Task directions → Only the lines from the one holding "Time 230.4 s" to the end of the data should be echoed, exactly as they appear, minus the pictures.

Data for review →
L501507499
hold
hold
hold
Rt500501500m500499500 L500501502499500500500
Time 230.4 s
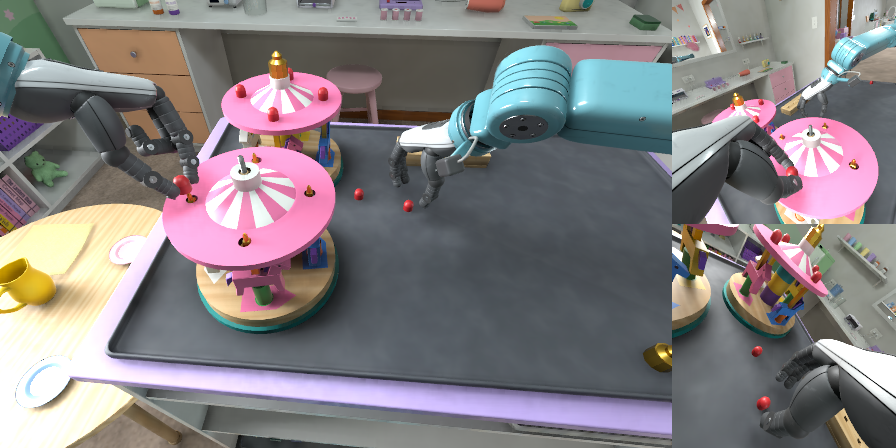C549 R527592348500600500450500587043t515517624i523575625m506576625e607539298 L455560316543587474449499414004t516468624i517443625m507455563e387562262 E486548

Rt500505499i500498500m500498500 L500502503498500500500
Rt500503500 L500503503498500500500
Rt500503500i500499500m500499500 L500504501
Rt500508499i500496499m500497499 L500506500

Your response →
Time 230.4 s
C549 R527592348500600500450500587043t515517624i523575625m506576625e607539298 L455560316543587474449499414004t516468624i517443625m507455563e387562262 E486548

Rt500505499i500498500m500498500 L500502503498500500500
Rt500503500 L500503503498500500500
Rt500503500i500499500m500499500 L500504501
Rt500508499i500496499m500497499 L500506500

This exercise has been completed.